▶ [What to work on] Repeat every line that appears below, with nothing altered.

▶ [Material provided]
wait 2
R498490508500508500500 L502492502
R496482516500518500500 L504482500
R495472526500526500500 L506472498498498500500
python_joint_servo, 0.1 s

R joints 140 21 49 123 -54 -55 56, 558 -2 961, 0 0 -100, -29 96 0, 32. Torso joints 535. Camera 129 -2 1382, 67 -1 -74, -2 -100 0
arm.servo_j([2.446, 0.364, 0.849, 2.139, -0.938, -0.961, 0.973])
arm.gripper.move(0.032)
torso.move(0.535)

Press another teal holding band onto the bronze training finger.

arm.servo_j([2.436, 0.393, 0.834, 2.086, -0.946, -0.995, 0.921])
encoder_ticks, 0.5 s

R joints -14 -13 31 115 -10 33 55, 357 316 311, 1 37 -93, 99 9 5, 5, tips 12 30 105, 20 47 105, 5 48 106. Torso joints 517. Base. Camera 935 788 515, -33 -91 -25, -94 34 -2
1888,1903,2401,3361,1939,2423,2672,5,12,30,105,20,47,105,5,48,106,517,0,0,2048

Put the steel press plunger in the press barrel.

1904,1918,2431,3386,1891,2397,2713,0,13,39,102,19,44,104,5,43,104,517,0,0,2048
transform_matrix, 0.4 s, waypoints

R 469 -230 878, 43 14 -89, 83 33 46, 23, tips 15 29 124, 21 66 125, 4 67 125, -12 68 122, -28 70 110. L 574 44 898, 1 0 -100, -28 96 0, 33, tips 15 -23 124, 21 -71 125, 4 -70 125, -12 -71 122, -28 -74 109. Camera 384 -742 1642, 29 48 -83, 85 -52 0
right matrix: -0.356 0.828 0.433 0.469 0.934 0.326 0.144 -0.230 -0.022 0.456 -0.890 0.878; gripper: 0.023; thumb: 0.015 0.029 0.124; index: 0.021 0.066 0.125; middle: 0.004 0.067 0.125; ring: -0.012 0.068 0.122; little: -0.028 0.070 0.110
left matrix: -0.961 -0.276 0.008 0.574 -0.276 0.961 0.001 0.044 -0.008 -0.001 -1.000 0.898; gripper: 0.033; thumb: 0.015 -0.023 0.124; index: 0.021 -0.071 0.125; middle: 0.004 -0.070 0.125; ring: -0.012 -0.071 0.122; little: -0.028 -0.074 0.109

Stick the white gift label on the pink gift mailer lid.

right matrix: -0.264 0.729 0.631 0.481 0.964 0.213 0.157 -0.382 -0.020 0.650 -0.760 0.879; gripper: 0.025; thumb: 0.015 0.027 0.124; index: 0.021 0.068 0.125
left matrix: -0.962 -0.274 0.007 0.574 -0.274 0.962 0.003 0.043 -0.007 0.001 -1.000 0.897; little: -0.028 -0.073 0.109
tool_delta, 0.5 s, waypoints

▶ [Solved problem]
wait 2
R498490508500508500500 L502492502
R496482516500518500500 L504482500
R495472526500526500500 L506472498498498500500
python_joint_servo, 0.1 s

R joints 140 21 49 123 -54 -55 56, 558 -2 961, 0 0 -100, -29 96 0, 32. Torso joints 535. Camera 129 -2 1382, 67 -1 -74, -2 -100 0
arm.servo_j([2.446, 0.364, 0.849, 2.139, -0.938, -0.961, 0.973])
arm.gripper.move(0.032)
torso.move(0.535)

Press another teal holding band onto the bronze training finger.

arm.servo_j([2.436, 0.393, 0.834, 2.086, -0.946, -0.995, 0.921])
encoder_ticks, 0.5 s

R joints -14 -13 31 115 -10 33 55, 357 316 311, 1 37 -93, 99 9 5, 5, tips 12 30 105, 20 47 105, 5 48 106. Torso joints 517. Base. Camera 935 788 515, -33 -91 -25, -94 34 -2
1888,1903,2401,3361,1939,2423,2672,5,12,30,105,20,47,105,5,48,106,517,0,0,2048

Put the steel press plunger in the press barrel.

1904,1918,2431,3386,1891,2397,2713,0,13,39,102,19,44,104,5,43,104,517,0,0,2048
transform_matrix, 0.4 s, waypoints

R 469 -230 878, 43 14 -89, 83 33 46, 23, tips 15 29 124, 21 66 125, 4 67 125, -12 68 122, -28 70 110. L 574 44 898, 1 0 -100, -28 96 0, 33, tips 15 -23 124, 21 -71 125, 4 -70 125, -12 -71 122, -28 -74 109. Camera 384 -742 1642, 29 48 -83, 85 -52 0
right matrix: -0.356 0.828 0.433 0.469 0.934 0.326 0.144 -0.230 -0.022 0.456 -0.890 0.878; gripper: 0.023; thumb: 0.015 0.029 0.124; index: 0.021 0.066 0.125; middle: 0.004 0.067 0.125; ring: -0.012 0.068 0.122; little: -0.028 0.070 0.110
left matrix: -0.961 -0.276 0.008 0.574 -0.276 0.961 0.001 0.044 -0.008 -0.001 -1.000 0.898; gripper: 0.033; thumb: 0.015 -0.023 0.124; index: 0.021 -0.071 0.125; middle: 0.004 -0.070 0.125; ring: -0.012 -0.071 0.122; little: -0.028 -0.074 0.109

Stick the white gift label on the pink gift mailer lid.

right matrix: -0.264 0.729 0.631 0.481 0.964 0.213 0.157 -0.382 -0.020 0.650 -0.760 0.879; gripper: 0.025; thumb: 0.015 0.027 0.124; index: 0.021 0.068 0.125
left matrix: -0.962 -0.274 0.007 0.574 -0.274 0.962 0.003 0.043 -0.007 0.001 -1.000 0.897; little: -0.028 -0.073 0.109
tool_delta, 0.5 s, waypoints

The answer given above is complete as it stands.